There's nothing exactly wrong with this film. Detailing the trials of a middle-aged brother and sister as they come to terms with their elderly father's decline, The Savagesfeatures achingly touching performances from the reliable Laura Linney and the incandescent Philip Seymour Hoffman, writes Donald Clarke.
THE SAVAGES
Directed by Tamara Jenkins. Starring Laura Linney, Philip Seymour Hoffman, Philip Bosco, Peter Friedman, David Zayas 15A cert, Cineworld/IFI/Screen, Dublin, 113 min
***
Director Tamara Jenkins, breaking ground for the first time since 1998's Slums of Beverly Hills, imposes a damp majesty on the grim suburban locations, and the film manages an agreeably subtle blend of grim fatalism and wry humour. Few films about failure, death and emotional impotence have been quite so amusing.
For all that, the picture feels disconcertingly familiar throughout. A brief glance at the poster and a consideration of the personnel involved will lead many survivors of American independent cinema to suppose that one of the characters might be an academic and the other could very well be a writer. And so it proves.

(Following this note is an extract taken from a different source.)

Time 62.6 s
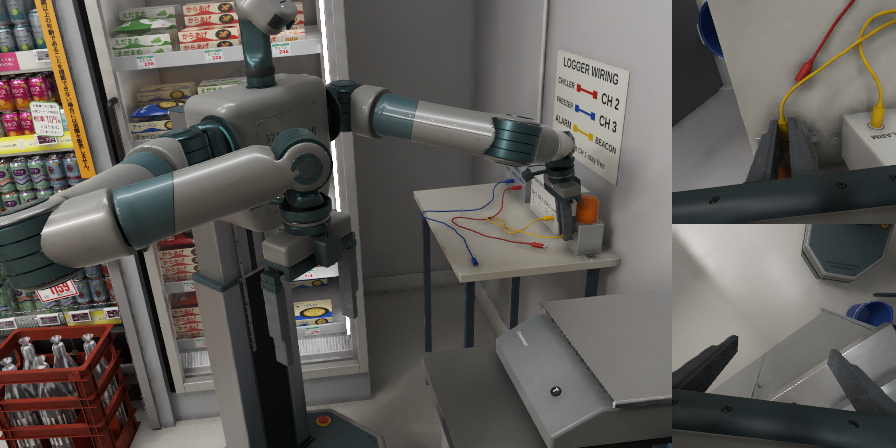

Hoffman plays a university lecturer who, following a distressing midnight phone call, is compelled to accompany his sister, an aspiring playwright, to Arizona where their father (a touching Philip Bosco) has succumbed to senile dementia. When the old man's lady friend dies, the siblings are forced to put him in a home. In between his rages and their pathetic attempts to order hopeless lives, clues emerge as to why the three Savages have, to this point, had so little to do with one another.
Tolstoy famously argued that every unhappy family was unhappy in its own way. Clearly Count Leo never sat through The Squid and the Whale, Running with Scissorsor Little Miss Sunshine. The miserable families in those pictures - each of which features at least one academic - all express their discontents through the same combinations of psychological constipation and coiled sarcasm. The Savages is a decent entry to the genre, but, one suspects, the film-makers were trying for something a little more original.
Still, if you have managed to avoid those earlier exercises in creative disharmony then Jenkins's film should suit well enough. Nominated for two Oscars (for Linney and the script), The Savageshas plenty of important things to say. It's just a shame they've been said so often before.